ERIC Number: EJ1286978
Record Type: Journal
Publication Date: 2020
Pages: 11
Abstractor: ERIC
ISBN: N/A
ISSN: ISSN-0160-7561
EISSN: N/A
Available Date: N/A
Brand Consciousness: Late Capitalism and the Marketing of Misery
Eastman, Nicholas J.
Philosophical Studies in Education, v51 p106-116 2020
With the advent of social media, Nicholas J. Eastman writes, corporations are not only brand conscious, but conscious brands. Its marketing assumes the form of an intimate and absurd conversation about its, your, and society's misery.
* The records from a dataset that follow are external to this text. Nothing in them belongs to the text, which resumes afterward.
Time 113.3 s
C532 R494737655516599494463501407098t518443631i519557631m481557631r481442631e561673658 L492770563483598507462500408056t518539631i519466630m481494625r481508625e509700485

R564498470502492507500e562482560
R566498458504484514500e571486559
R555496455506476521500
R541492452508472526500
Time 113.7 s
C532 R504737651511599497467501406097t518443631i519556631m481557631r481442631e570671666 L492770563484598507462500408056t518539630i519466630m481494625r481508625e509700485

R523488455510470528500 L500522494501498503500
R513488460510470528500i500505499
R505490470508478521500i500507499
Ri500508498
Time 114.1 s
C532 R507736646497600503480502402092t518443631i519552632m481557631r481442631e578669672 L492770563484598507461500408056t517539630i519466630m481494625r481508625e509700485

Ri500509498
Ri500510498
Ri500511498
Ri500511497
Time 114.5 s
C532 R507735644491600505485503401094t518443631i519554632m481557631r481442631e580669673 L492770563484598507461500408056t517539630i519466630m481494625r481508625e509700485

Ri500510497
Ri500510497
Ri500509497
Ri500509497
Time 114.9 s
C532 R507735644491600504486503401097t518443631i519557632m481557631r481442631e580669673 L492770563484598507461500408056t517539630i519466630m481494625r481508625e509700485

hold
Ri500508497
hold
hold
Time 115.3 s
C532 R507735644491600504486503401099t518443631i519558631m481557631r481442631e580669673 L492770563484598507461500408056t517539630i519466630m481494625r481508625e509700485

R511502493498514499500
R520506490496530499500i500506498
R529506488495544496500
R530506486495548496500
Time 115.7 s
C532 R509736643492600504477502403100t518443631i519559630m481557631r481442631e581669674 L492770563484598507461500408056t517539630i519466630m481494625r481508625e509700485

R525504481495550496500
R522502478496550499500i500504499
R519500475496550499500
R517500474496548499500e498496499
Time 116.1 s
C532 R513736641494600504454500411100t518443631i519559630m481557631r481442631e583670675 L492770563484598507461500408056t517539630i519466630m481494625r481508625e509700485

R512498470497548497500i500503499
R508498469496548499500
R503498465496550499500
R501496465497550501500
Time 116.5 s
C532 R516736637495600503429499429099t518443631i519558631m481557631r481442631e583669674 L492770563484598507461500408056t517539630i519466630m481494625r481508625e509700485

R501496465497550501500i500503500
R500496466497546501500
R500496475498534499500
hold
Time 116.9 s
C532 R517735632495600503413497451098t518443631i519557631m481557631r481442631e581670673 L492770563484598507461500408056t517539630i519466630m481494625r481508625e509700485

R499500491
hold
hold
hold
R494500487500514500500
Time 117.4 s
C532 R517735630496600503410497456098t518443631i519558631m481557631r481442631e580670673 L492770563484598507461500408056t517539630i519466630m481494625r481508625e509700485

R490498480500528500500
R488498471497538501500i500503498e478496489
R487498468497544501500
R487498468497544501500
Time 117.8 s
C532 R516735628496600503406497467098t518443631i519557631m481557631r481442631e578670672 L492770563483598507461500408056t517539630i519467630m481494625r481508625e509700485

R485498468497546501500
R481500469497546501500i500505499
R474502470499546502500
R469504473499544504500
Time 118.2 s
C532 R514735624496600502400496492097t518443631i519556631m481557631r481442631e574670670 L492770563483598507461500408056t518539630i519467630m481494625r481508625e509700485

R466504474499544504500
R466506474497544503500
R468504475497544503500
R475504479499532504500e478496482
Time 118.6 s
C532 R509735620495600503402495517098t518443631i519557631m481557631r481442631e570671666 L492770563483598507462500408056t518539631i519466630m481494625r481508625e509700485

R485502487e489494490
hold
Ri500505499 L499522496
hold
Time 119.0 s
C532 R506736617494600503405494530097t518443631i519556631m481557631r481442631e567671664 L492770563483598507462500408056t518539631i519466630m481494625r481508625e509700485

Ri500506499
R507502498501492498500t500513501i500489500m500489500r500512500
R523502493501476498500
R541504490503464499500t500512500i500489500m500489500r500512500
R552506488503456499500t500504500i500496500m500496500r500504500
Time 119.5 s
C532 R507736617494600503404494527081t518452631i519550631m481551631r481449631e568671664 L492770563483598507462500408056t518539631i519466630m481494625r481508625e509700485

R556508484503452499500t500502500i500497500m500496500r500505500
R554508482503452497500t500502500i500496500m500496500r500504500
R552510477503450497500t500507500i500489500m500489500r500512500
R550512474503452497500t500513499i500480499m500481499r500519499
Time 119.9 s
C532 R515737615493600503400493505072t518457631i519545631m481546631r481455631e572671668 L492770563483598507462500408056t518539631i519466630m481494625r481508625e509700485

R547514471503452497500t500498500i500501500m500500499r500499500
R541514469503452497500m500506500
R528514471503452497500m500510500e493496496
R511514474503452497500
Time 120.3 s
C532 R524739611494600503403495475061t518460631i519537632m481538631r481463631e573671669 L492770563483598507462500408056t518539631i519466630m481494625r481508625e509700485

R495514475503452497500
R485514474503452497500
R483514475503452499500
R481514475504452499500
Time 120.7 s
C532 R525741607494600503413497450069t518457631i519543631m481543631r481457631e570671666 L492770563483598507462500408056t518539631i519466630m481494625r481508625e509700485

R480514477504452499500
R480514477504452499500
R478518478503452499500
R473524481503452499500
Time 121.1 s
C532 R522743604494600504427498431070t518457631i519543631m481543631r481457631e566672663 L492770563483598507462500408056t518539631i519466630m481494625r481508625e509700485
He contends that consumerism is the most potent driver of feeling, thinking, and doing, and for an increasing share of young people, this is a grave threat to their belief that life is worth living. The emergence of misery marketing signals the dominance of a therapeutic culture unable to break out of adolescent neuroses created and maintained by nihilistic consumerism and its colonization of the human psyche through new media forms. Advertising cannot be severed from its roots in psychology. Both are the systematic study of motives and manipulation. The credibility of both as a science is tied to their ability to understand human desire and manipulate it to yield predictable results.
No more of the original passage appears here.